Dive Brief:
- Micromobility company Skip filed a petition for Chapter 7 bankruptcy last week, a move that means it will sell off all its assets to pay its debts.
- Skip filed the petition in the United States Bankruptcy Court for the Northern District of California with Mohit Wadhera, its former chief technology officer, listed as the authorized representative of its debtor. A meeting for Skip's creditors is scheduled for Sept. 8. The company says in its petition it has liabilities worth between $10 million and $50 million, and assets worth $50 million to $100 million.
- This petition marks the first bankruptcy filing by a well-known scooter company with a footprint in multiple cities. The move also comes after Helbiz acquired Skip late last year, with Helbiz saying at the time that it intended to expand Skip's brand, technology, operations team and shared scooter fleet as part of its own global expansion strategy.
Dive Insight:
Other notable bankruptcies in the micromobility sector include Unicorn, which pledged to sell customers a personal scooter at $655 each, but did not deliver on that promise and went bust in 2019. Last year, electric skateboard company Boosted also went defunct and saw much of its assets acquired by Lime.
Chapter 7 bankruptcy means Skip's assets will be liquidated to pay off its creditors, but that process may take some time. Both Skip and Helbiz did not respond to repeated requests for comment. As of Monday, scooters were not available in the app in San Francisco or Sacramento, while they were still available for rent in Jacksonville, Florida; Miami; Oklahoma City; Washington, D.C.; and Waterloo, Iowa. A Smart Cities Dive reporter saw Skip scooters still on the streets of Washington, D.C. on Monday morning.
The company is represented in its bankruptcy proceedings by Robert Harris, an attorney at Binder & Malter LLP, which describes itself as "a Silicon Valley law firm specializing in the areas of bankruptcy, insolvency, and debtors' and creditors' rights." Harris did not respond to requests for comment.
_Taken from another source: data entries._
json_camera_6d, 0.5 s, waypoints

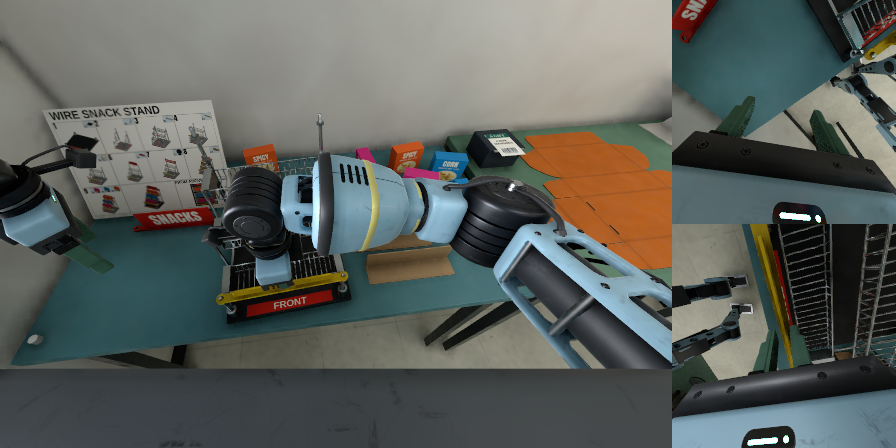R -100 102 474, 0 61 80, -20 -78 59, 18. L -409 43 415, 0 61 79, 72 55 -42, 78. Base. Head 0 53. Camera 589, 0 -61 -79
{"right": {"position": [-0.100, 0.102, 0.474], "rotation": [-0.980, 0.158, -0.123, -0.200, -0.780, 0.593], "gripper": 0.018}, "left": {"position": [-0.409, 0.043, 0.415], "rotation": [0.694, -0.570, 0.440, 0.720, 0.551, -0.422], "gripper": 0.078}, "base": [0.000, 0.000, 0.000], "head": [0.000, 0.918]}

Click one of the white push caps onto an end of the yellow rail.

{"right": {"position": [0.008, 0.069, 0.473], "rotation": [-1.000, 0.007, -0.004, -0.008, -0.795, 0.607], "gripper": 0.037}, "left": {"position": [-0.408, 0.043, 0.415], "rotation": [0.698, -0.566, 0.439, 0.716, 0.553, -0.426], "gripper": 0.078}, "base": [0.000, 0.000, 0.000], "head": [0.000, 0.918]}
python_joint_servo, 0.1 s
At the onset of the coronavirus pandemic, there were questions about whether scooters would survive. But the majority of those fears appear to have been confounded as micromobility companies have stayed in cities and some look to increase their offerings. Bird is set to go public on the New York Stock Exchange in the second half of this year and said that will enable it to move beyond scooters, while Lime has already flexed its muscles by unveiling shareable mopeds.